Is it wise to say these things, Donald?
“I’ll say it right to his face (I believe he would). It’s not that kind of relationship. He’s spoilt basically, an only child and I want you to put that down…”
I will do.
“Good. What would you be like if you had no-one to play with as a kid…”
Through laughs, Jeremy, Martin and quiet saxophonist Tony Quigley warn Donald that such remarks may result in a lawyer with a Peter Saville-designed writ calling on him.
“I don’t give a f**k — I know where he lives…”
There are more laughs. Then Jeremy — after telling me how in New York, he and Martin assaulted Tony in a club by stealing his joint and spitting in his face — dons his diplomatic head.
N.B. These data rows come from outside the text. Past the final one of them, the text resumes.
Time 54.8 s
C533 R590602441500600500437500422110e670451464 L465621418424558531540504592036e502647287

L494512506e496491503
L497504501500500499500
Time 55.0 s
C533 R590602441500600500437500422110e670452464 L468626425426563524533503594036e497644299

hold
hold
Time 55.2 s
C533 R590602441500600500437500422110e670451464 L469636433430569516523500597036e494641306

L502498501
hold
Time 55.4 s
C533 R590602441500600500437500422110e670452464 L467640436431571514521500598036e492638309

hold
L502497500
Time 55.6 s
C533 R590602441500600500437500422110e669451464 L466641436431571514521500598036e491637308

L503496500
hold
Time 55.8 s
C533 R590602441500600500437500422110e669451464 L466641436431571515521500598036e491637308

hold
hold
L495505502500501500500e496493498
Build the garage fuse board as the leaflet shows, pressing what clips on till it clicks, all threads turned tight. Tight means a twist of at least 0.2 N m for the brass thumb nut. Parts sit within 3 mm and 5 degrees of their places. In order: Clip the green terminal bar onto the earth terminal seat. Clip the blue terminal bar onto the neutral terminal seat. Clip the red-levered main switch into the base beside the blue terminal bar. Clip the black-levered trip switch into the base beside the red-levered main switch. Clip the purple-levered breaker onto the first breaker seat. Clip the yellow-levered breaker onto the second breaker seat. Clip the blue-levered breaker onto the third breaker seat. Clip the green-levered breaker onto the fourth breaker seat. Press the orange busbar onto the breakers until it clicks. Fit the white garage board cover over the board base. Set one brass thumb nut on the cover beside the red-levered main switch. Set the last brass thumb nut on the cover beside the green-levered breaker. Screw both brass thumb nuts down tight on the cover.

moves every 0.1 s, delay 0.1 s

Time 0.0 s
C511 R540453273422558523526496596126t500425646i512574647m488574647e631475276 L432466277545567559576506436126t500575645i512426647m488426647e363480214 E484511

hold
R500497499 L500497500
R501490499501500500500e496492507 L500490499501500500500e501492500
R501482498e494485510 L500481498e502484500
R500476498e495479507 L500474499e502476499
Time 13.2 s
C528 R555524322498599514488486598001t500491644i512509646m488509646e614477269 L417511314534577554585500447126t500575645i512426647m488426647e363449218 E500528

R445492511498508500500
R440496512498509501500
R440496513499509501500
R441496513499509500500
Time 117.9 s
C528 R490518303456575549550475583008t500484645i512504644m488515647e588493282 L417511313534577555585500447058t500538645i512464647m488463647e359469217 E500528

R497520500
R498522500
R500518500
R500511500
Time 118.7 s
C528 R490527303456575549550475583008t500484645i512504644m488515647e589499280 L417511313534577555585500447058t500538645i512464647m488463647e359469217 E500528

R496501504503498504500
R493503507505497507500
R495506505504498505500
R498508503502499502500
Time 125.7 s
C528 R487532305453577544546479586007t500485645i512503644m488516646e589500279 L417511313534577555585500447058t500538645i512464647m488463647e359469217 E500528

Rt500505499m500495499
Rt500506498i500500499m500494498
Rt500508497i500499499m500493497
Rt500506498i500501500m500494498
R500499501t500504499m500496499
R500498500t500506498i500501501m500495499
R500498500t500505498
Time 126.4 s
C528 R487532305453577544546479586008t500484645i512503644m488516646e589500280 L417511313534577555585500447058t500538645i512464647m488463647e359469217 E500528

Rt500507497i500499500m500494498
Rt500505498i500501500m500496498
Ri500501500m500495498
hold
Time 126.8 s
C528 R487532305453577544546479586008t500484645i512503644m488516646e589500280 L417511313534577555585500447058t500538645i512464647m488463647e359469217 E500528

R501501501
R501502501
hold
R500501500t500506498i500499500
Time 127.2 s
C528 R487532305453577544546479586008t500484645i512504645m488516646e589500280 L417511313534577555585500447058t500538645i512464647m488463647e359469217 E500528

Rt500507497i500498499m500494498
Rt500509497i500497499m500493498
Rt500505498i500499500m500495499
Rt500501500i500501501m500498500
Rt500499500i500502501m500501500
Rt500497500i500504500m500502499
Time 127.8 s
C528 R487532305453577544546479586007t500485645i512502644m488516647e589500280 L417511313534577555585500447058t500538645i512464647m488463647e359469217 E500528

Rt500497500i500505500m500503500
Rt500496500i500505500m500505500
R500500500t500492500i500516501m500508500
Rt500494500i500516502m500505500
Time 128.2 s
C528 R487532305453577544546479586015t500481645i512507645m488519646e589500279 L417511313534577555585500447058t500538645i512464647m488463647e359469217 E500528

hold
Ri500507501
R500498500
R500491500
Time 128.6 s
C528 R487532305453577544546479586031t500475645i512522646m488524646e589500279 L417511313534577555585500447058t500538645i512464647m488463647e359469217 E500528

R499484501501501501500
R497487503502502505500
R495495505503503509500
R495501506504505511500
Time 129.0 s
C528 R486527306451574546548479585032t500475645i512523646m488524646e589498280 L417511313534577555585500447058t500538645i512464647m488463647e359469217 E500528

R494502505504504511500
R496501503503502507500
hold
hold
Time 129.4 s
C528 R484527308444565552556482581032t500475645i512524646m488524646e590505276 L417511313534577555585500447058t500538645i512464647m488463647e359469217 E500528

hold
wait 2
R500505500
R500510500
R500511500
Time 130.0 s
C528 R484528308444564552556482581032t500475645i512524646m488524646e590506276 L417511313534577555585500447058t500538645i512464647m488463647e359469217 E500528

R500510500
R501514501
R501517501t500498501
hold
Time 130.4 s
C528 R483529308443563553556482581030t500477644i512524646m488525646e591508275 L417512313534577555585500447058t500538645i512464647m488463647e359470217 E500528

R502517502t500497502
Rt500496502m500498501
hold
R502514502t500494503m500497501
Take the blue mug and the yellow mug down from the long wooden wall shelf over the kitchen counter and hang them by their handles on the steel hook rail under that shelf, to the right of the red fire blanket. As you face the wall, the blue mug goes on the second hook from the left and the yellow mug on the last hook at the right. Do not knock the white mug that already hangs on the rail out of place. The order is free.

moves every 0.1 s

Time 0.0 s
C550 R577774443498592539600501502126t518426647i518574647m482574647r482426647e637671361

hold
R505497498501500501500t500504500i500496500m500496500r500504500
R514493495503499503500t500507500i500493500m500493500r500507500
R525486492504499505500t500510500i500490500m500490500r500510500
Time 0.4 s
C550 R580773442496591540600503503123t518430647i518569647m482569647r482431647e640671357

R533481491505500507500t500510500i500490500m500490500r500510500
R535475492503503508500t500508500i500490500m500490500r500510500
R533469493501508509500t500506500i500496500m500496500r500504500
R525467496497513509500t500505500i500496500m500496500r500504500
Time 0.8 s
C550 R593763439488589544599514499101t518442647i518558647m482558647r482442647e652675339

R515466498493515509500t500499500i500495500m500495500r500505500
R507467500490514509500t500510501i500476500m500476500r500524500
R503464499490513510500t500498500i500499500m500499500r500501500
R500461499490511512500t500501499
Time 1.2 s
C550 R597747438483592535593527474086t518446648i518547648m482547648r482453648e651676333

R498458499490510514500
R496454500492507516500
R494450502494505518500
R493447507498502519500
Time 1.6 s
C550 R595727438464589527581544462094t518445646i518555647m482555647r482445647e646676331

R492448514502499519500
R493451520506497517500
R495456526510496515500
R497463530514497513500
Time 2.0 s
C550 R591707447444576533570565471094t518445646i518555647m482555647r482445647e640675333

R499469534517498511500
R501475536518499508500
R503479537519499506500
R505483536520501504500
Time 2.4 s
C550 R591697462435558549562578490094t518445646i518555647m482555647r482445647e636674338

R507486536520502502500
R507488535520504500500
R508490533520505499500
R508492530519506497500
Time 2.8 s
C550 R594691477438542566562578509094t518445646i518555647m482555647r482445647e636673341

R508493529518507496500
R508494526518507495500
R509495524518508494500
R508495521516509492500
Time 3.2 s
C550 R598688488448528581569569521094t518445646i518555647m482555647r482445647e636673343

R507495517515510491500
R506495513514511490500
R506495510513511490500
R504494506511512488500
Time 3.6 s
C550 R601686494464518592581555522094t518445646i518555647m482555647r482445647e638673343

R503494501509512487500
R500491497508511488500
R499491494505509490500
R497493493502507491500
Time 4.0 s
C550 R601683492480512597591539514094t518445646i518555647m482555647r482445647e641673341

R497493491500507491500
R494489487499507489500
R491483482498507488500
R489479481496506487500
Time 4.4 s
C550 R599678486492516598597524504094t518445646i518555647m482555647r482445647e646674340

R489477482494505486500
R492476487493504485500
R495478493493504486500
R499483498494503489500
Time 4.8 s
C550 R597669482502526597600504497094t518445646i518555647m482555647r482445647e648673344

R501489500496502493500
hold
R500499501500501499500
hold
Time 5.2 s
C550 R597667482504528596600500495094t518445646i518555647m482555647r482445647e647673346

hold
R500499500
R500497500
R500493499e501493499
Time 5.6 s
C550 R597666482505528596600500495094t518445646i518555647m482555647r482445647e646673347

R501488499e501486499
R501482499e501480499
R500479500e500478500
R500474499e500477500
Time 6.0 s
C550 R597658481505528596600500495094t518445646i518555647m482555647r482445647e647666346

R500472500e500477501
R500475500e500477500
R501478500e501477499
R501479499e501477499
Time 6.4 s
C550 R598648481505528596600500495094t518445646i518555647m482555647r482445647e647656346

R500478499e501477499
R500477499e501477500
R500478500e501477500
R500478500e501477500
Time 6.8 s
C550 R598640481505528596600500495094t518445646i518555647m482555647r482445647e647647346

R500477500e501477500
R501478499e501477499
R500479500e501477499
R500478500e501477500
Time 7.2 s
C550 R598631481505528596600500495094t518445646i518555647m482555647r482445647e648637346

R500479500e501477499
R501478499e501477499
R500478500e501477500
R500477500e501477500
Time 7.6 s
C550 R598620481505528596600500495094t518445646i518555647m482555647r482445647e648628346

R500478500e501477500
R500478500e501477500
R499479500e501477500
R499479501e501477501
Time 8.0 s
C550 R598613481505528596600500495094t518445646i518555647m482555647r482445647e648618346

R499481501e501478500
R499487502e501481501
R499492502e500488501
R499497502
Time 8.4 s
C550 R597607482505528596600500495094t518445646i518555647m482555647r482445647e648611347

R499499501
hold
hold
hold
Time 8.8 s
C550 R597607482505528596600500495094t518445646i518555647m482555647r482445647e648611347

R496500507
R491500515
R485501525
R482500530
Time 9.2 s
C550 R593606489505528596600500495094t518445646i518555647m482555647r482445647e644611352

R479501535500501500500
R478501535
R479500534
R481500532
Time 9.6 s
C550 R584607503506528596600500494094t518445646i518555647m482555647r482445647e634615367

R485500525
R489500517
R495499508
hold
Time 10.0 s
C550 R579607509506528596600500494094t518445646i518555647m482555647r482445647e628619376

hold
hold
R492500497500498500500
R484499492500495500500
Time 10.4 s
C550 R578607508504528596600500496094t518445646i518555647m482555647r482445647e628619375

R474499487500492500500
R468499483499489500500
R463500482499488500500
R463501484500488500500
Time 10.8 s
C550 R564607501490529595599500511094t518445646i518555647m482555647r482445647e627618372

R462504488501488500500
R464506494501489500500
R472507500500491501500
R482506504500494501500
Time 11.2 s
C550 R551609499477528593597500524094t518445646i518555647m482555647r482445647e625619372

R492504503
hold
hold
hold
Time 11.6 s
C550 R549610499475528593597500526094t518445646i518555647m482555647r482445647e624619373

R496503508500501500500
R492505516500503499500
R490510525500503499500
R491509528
“Things have changed at Factory, but I can’t really see us being able to work with anyone else. We have a lot of freedom. And it’s great that we do have a personal relationship with the guy who runs the company. We can sort out any grievances face to face. You couldn’t do that on a major… I think we’re sorting out a way of working together. But it has to be said that things have changed at Factory. We used to feel a part of something special. I don’t feel that way now…”
JEREMY KERR writes the words that worry the music of A Certain Ratio. If the job were handed to Donald Johnson, the first thing he would write would be:
“Music was my first love and it will be my last”. And John Miles, of course, would sue.
“When we make a record or play live, we try to make our music as good as it can be. We practice a lot. There aren’t enough hours in the day to do all we want to do. There are always new ideas, new ways and not enough hours to work on them. We regard sleep as a waste of time. If there were another 24 hours in the day, we’d be happy guys. It’s an unfashionable attitude but we don’t give a f**k. We see each other every day, not just when we’re playing live or recording. We don’t have holidays or shit like that because we want to be in that rehearsal room working, stock-piling tunes. I don’t want to go out in front of 1,000 people and sound like a jerk… But don’t get me wrong. We’re not musos and I don’t want you to put that we’re musos. We just love playing music. There is a difference.”
The others nod agreement. Donald sounds excited. Is it better than sex then, this music?
“No, nothing’s better than sex.”
A close second?
“Not even a close second?”
There is laughter. There are handshakes. The interview falls apart and I make my way out. It’s raining in Manchester. A Certain Ratio drift toward the station studying their timetables. They should be rumbling through the city in a big car, supping champagne and pulling pampered faces through the plate glass windows. But life’s not like that.